Designing AI Agents that Use Tools — Learn

01An agent is a loop, not a prompt

A single LLM call answers a question. An agent runs a loop: send the task plus the tools it is allowed to use, let the model decide to call one, execute it, feed the result back, and repeat until the model produces a final answer (or hits a step limit).
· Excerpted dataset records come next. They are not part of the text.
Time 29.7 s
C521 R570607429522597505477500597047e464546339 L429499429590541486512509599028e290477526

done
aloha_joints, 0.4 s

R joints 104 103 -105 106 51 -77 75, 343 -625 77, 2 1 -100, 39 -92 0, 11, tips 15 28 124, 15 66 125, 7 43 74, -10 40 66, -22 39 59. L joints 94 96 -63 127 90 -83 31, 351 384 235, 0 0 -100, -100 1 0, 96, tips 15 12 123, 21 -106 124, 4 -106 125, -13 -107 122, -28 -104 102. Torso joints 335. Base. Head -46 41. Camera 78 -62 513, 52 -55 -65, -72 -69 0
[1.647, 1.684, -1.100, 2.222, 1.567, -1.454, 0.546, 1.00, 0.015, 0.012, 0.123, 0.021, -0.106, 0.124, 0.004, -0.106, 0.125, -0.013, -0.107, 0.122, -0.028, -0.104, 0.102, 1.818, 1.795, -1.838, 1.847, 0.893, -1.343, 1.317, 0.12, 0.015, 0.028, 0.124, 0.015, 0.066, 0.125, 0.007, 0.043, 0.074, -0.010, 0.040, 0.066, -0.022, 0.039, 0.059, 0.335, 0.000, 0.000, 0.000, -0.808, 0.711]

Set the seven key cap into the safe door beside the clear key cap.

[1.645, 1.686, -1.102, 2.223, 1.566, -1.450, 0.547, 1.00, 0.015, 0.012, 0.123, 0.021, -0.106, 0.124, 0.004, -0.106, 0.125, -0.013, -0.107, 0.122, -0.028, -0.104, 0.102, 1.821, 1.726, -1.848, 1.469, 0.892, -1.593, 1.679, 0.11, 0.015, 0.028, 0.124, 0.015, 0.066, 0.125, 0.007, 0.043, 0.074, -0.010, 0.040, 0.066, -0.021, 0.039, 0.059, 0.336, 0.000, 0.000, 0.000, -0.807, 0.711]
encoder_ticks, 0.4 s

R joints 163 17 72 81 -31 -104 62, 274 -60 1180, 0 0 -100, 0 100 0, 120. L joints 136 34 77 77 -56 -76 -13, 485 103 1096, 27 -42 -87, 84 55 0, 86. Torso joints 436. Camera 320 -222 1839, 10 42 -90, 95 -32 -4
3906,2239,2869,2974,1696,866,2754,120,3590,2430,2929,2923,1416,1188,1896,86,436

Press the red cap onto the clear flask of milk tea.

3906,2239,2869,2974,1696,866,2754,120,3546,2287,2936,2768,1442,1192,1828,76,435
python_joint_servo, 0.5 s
The model plans; your code executes.

tsx

async function runAgent(task, tools, maxSteps = 8) {
  const messages = [{ role: "user", content: task }];

  for (let step = 0; step < maxSteps; step++) {
    const res = await llm.chat({ messages, tools: tools.map(t => t.schema) });
    if (!res.toolCalls?.length) return res.text; // model is done

    messages.push({ role: "assistant", toolCalls: res.toolCalls });
    for (const call of res.toolCalls) {
      const tool = tools.find(t => t.name === call.name);
      const result = await tool.run(call.input);          // run the side effect
      messages.push({ role: "tool", toolCallId: call.id, content: result });
    }
  }
  throw new Error("agent exceeded its step budget");
}

02Tools are typed functions with a schema

Each tool is a name, a JSON schema describing its inputs, and a function to run. The schema is what the model reads to decide when and how to call it — so write it like documentation, naming the exact failure each field prevents.

tsx

const createWorkflow = {
  name: "create_workflow",
  schema: {
    type: "object",
    properties: {
      name:   { type: "string", description: "Human-readable workflow name" },
      app_id: { type: "string", description: "Target app — use the slug, not the label" },
    },
    required: ["name", "app_id"],
  },
  run: async ({ name, app_id }) => {
    const wf = await api.post("/workflows", { name, app_id });
    return JSON.stringify({ ok: true, id: wf.id });
  },
};

03Ground answers with retrieval (RAG)

For questions about a customer's own data, don't trust the model's memory — give it a search tool backed by your knowledge base, scoped to that tenant, and require it to cite what it used. An endpoint that refuses claims the retrieved evidence doesn't support is what makes AI output trustworthy.

tsx

const searchDocs = {
  name: "search_docs",
  schema: { type: "object", properties: { query: { type: "string" } }, required: ["query"] },
  run: async ({ query }) => {
    const hits = await kb.retrieve(query, { topK: 5, tenantId });   // tenant-scoped
    // Return text + ids so the model can cite its sources.
    return JSON.stringify(hits.map(h => ({ id: h.id, text: h.chunk })));
  },
};

04Pause for a human, then resume

Real workflows can't be fully autonomous. When an agent reaches a decision that needs sign-off, it should checkpoint its state, emit a “waiting for human” status, and stop — then resume from the exact same place once a person responds. Durability across that boundary is the difference between a demo and production.

tsx

// At a human-in-the-loop node: persist and stop.
if (node.type === "await_approval") {
  await store.checkpoint(runId, { messages, cursor: node.id });
  await store.setStatus(runId, "WAITING_FOR_HUMAN");
  return; // the run is durable — nothing is lost
}

// Later, a webhook resumes it from the checkpoint.
async function onApproval(runId, decision) {
  const state = await store.load(runId);
  state.messages.push({ role: "tool", content: "approval: " + decision });
  await resumeAgent(runId, state);
}

05Context is everything

An agent is only as good as what it can see. Build its prompt in layers — a persistent charter (who it is and its limits), the user's roles, the data it's operating on, the available tools, and the current task. The most common failure is a callback that wakes the agent with only the latest message instead of the accumulated context, so make “never lose state” an explicit goal.